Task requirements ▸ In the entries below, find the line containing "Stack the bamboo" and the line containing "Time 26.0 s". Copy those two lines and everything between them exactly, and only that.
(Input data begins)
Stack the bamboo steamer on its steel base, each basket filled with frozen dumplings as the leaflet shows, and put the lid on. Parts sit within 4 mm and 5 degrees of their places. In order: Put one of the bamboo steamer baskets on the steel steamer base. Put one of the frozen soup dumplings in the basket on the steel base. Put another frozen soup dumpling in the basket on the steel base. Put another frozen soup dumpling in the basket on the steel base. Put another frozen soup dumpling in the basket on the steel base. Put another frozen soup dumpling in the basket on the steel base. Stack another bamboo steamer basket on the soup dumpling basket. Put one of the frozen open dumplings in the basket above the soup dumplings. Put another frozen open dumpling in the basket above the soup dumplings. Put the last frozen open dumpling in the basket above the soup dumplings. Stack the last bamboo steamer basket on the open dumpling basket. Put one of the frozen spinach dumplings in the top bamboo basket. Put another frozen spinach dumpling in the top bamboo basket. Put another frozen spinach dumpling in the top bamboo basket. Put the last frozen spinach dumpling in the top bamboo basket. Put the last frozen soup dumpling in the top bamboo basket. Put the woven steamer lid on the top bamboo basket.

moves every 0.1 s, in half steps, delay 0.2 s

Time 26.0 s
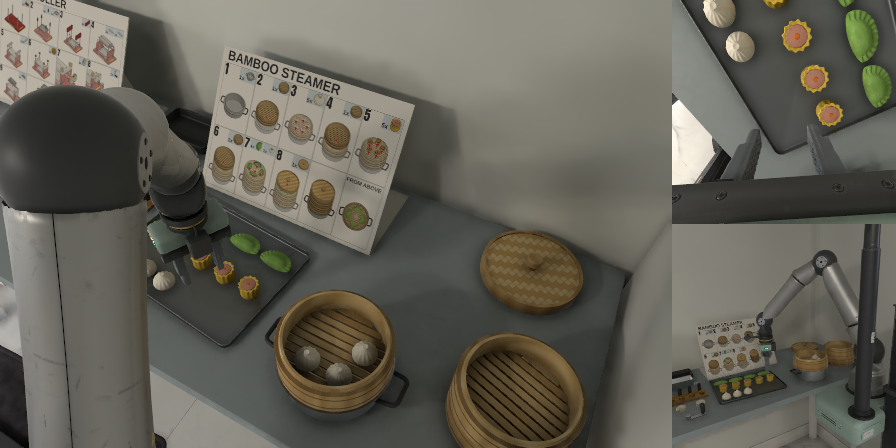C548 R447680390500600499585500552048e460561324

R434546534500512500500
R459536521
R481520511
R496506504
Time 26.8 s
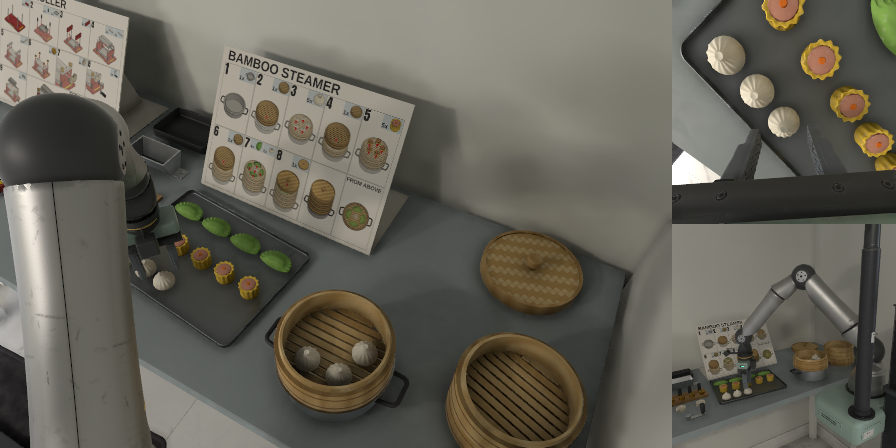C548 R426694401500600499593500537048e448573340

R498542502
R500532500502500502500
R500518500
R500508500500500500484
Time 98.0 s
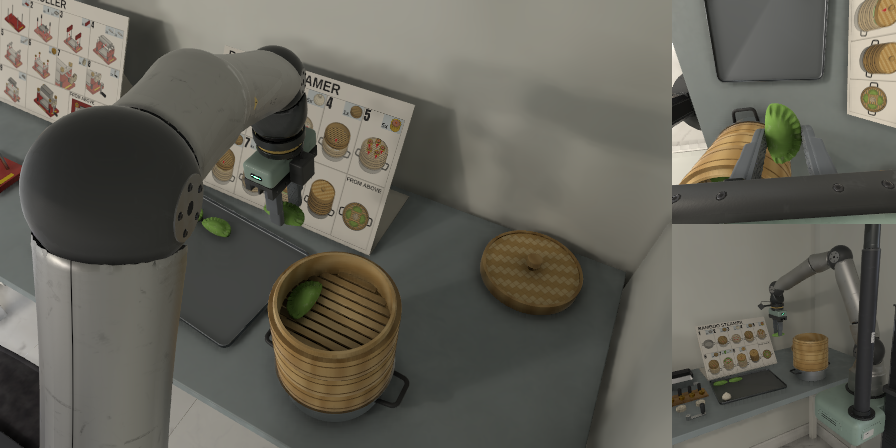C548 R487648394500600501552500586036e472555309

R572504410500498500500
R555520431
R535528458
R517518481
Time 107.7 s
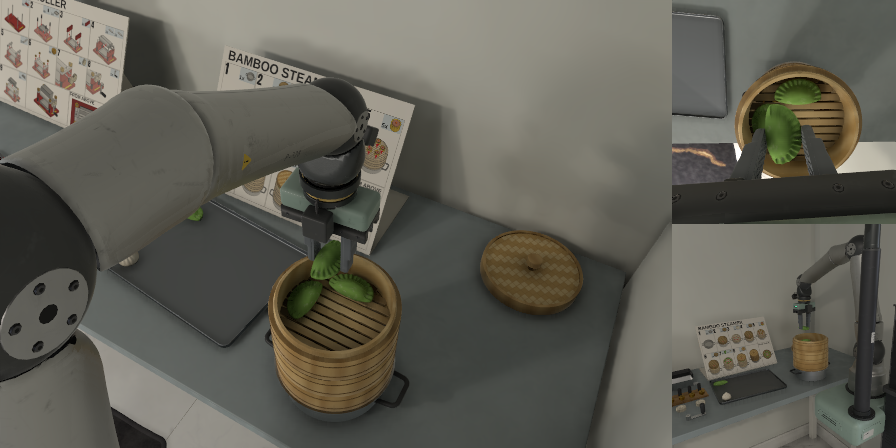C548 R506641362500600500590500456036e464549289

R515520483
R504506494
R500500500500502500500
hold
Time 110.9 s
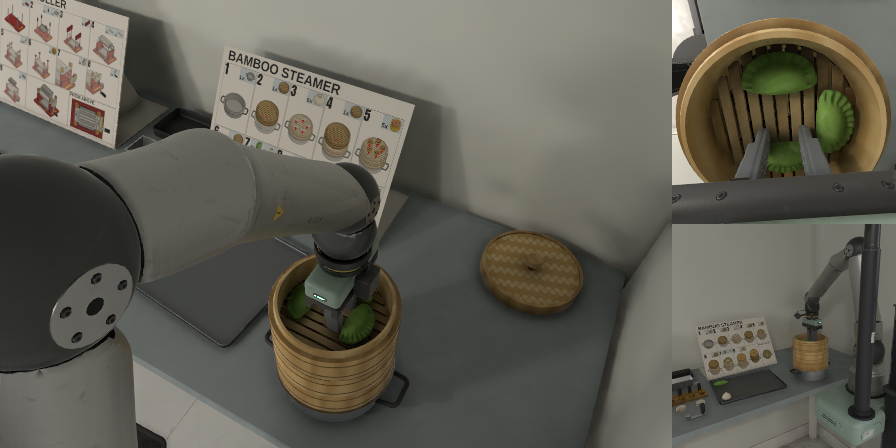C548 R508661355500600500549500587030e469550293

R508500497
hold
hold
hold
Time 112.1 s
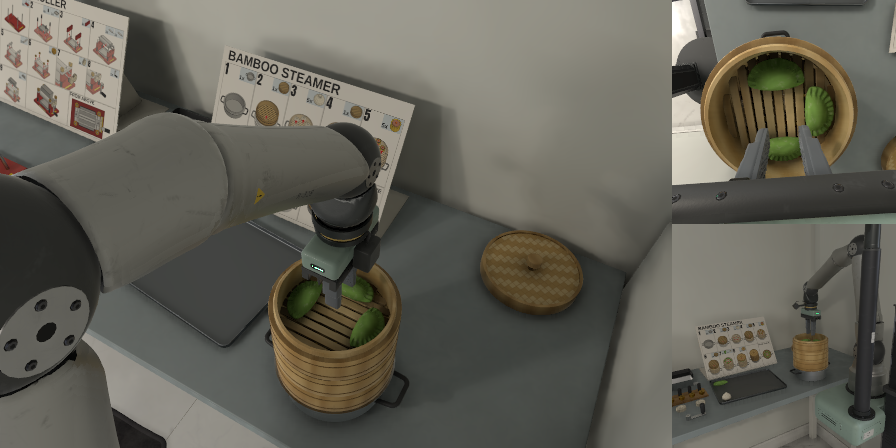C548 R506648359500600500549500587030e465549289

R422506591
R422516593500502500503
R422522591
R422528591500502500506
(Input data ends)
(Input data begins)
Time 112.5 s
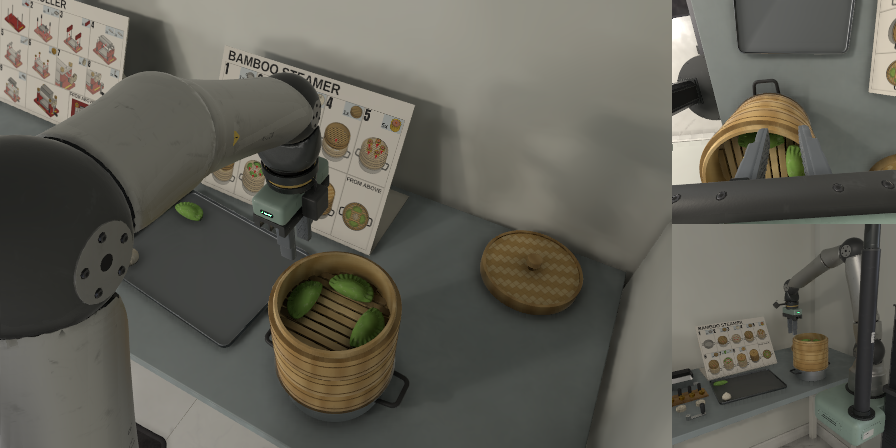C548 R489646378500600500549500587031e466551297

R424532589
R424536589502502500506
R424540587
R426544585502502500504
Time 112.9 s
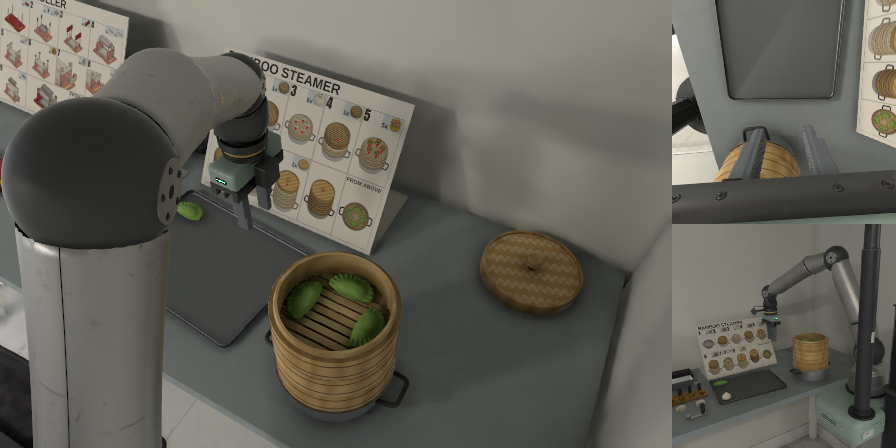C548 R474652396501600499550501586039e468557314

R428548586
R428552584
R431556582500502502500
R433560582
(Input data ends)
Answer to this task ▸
Stack the bamboo steamer on its steel base, each basket filled with frozen dumplings as the leaflet shows, and put the lid on. Parts sit within 4 mm and 5 degrees of their places. In order: Put one of the bamboo steamer baskets on the steel steamer base. Put one of the frozen soup dumplings in the basket on the steel base. Put another frozen soup dumpling in the basket on the steel base. Put another frozen soup dumpling in the basket on the steel base. Put another frozen soup dumpling in the basket on the steel base. Put another frozen soup dumpling in the basket on the steel base. Stack another bamboo steamer basket on the soup dumpling basket. Put one of the frozen open dumplings in the basket above the soup dumplings. Put another frozen open dumpling in the basket above the soup dumplings. Put the last frozen open dumpling in the basket above the soup dumplings. Stack the last bamboo steamer basket on the open dumpling basket. Put one of the frozen spinach dumplings in the top bamboo basket. Put another frozen spinach dumpling in the top bamboo basket. Put another frozen spinach dumpling in the top bamboo basket. Put the last frozen spinach dumpling in the top bamboo basket. Put the last frozen soup dumpling in the top bamboo basket. Put the woven steamer lid on the top bamboo basket.

moves every 0.1 s, in half steps, delay 0.2 s

Time 26.0 s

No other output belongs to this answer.